The Merkel lab is interested in smart drug delivery systems. Our research on drug and RNA delivery is subdivided into the following topics:

Synthetic nano-sized delivery systems for RNA and CRISPR/Cas
Delivery is currently the greatest hurdle for the therapeutic use of nucleic acids such as siRNA, mRNA or CRISPR plasmids and RNPs. Therefore, we develop novel delivery systems based on biodegradable and amphiphilic polymers supported by molecular dynamics simulations, Design-of-Experiment, and machine learning and prepare nanoparticles by precision microfluidic assembly. We optimize their characteristics such as reproducibility of formulation, size, RNA protection and release, toxicity, immunogenicity and bioactivity for better in vivo results and develop clinically relevant dosage forms such as powders for inhalation with increased shelf-live prepared by spray drying.


Local administration routes
Due to rapid degradation by nucleases and fast excretion upon systemic injection, local administration of siRNA offers more clinical relevance. By local administration, both the dose and systemic side effects can be decreased. We are mostly interested in pulmonary administration for local effects and nasal administration for subsequent delivery to the brain via the olfactory bulb. We also investigate in situ forming hydrogels as local depot formulations.

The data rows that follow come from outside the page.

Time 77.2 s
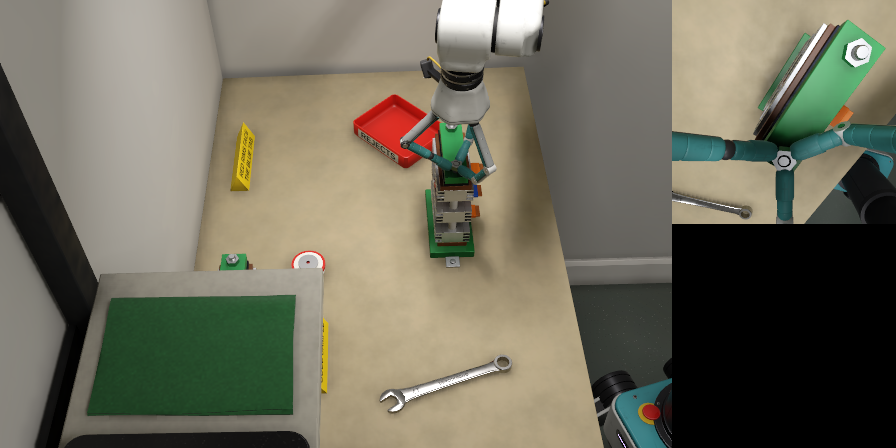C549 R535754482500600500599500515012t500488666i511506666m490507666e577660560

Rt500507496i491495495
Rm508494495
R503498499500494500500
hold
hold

Novel safe and target-specific nanomedicines
To reach specific cell populations within the lung or to deliver nucleic acids into the brain, we attach targeting ligands to the surface of the delivery systems. These targeting moieties have a strong affinity with the target cells and tissues. Due to this high affinity, these delivery systems are also investigated for their ability to detect distant targets, such mobile immune cells, circulating tumor cells or metastases.


Therapeutic approaches
Our goal is to develop novel nucleic acid-based nanomedicines for therapy of a range of diseases. We mainly focus on the treatment of asthma and lung cancer with a specific focus on EGFR and Kras mutations in lung cancer and their repair for chemosensitization. Since early 2020, we are investigating pulmonary siRNA delivery against SARS-CoV-2. Additionally, we are also interested in chemosensitization in ovarian cancer and breast cancer and investigate epigenetic mutations.